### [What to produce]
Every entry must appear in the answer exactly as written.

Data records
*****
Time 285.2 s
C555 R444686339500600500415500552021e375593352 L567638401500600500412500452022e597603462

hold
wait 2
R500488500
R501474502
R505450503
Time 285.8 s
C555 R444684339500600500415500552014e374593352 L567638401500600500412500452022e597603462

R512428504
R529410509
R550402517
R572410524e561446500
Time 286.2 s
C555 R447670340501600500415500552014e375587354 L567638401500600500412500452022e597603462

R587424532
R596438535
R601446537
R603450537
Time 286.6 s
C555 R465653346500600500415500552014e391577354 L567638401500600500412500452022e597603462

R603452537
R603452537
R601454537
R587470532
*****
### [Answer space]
Time 285.2 s
C555 R444686339500600500415500552021e375593352 L567638401500600500412500452022e597603462

hold
wait 2
R500488500
R501474502
R505450503
Time 285.8 s
C555 R444684339500600500415500552014e374593352 L567638401500600500412500452022e597603462

R512428504
R529410509
R550402517
R572410524e561446500
Time 286.2 s
C555 R447670340501600500415500552014e375587354 L567638401500600500412500452022e597603462

R587424532
R596438535
R601446537
R603450537
Time 286.6 s
C555 R465653346500600500415500552014e391577354 L567638401500600500412500452022e597603462

R603452537
R603452537
R601454537
R587470532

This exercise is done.